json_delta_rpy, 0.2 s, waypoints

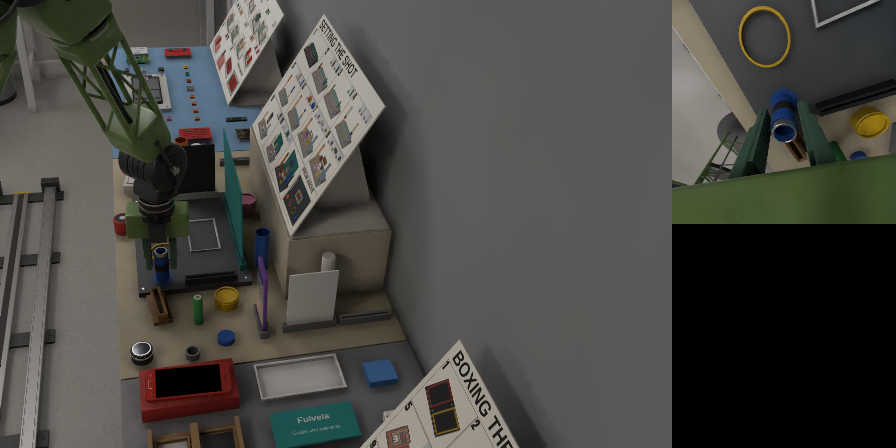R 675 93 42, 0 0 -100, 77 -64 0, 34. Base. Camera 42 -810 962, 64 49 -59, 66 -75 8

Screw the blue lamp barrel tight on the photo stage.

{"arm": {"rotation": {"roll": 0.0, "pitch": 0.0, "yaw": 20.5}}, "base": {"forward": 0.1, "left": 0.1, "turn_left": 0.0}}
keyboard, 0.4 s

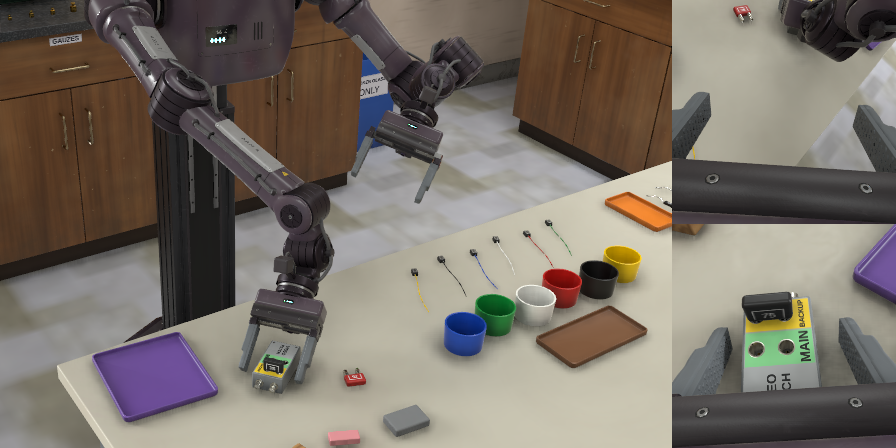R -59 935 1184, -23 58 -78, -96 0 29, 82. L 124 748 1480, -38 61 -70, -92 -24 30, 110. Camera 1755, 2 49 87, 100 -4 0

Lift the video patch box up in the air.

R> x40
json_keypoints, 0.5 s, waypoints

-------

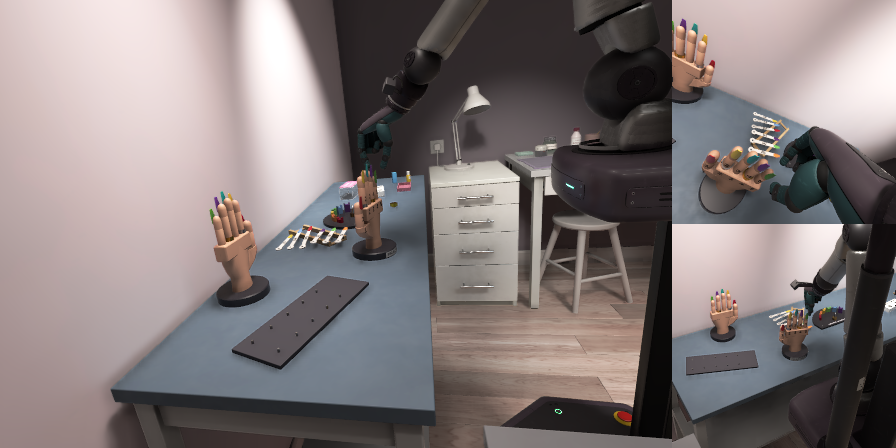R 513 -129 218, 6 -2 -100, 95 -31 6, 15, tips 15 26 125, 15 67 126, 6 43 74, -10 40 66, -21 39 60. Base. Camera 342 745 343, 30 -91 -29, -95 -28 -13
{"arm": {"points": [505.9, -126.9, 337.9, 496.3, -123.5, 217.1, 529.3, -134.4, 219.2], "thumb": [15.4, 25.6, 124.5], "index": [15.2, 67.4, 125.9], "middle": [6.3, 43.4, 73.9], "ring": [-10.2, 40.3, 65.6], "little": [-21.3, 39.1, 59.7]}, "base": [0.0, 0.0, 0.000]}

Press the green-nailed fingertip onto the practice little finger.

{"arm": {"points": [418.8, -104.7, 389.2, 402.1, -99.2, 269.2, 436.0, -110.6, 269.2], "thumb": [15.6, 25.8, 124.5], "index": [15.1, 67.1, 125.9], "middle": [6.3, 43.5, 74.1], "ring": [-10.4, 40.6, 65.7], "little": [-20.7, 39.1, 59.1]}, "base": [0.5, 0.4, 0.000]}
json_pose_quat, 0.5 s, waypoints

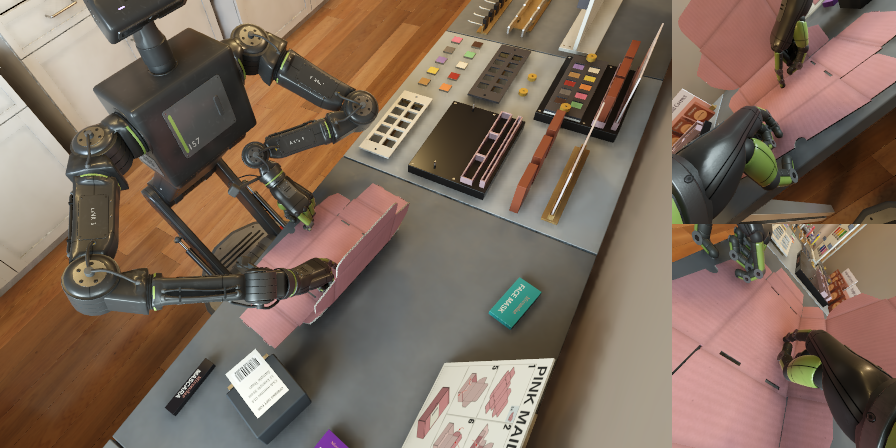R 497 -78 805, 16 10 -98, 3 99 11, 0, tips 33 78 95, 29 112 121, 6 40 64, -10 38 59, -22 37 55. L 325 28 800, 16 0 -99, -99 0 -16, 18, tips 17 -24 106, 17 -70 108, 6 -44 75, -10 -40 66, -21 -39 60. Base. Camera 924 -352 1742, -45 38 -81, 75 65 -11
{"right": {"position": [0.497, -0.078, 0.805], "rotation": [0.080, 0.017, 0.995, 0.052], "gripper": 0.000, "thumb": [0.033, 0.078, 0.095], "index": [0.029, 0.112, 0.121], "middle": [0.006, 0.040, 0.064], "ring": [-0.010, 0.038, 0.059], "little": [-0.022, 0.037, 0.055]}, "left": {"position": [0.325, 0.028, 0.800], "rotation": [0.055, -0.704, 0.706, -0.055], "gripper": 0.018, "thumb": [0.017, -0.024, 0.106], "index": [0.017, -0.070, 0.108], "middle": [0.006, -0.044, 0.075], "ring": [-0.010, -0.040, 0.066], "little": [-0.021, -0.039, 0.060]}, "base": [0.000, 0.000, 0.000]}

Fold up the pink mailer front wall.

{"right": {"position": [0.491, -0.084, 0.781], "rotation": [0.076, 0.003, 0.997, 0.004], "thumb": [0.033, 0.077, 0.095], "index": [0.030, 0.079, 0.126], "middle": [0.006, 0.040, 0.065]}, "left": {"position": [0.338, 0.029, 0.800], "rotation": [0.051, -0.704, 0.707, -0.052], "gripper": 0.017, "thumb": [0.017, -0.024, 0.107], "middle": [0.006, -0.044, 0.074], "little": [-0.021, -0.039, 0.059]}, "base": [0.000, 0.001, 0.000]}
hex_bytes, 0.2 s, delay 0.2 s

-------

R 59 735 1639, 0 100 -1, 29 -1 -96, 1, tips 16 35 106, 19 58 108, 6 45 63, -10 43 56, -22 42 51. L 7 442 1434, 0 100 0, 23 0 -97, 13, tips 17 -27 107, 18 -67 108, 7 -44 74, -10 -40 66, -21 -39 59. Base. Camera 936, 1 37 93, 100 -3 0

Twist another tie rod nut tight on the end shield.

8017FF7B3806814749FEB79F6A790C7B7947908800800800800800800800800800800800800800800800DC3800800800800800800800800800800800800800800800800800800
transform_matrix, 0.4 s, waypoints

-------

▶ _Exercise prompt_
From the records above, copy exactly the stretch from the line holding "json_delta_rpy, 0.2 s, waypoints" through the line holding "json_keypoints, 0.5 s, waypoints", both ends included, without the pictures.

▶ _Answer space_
json_delta_rpy, 0.2 s, waypoints

R 675 93 42, 0 0 -100, 77 -64 0, 34. Base. Camera 42 -810 962, 64 49 -59, 66 -75 8

Screw the blue lamp barrel tight on the photo stage.

{"arm": {"rotation": {"roll": 0.0, "pitch": 0.0, "yaw": 20.5}}, "base": {"forward": 0.1, "left": 0.1, "turn_left": 0.0}}
keyboard, 0.4 s

R -59 935 1184, -23 58 -78, -96 0 29, 82. L 124 748 1480, -38 61 -70, -92 -24 30, 110. Camera 1755, 2 49 87, 100 -4 0

Lift the video patch box up in the air.

R> x40
json_keypoints, 0.5 s, waypoints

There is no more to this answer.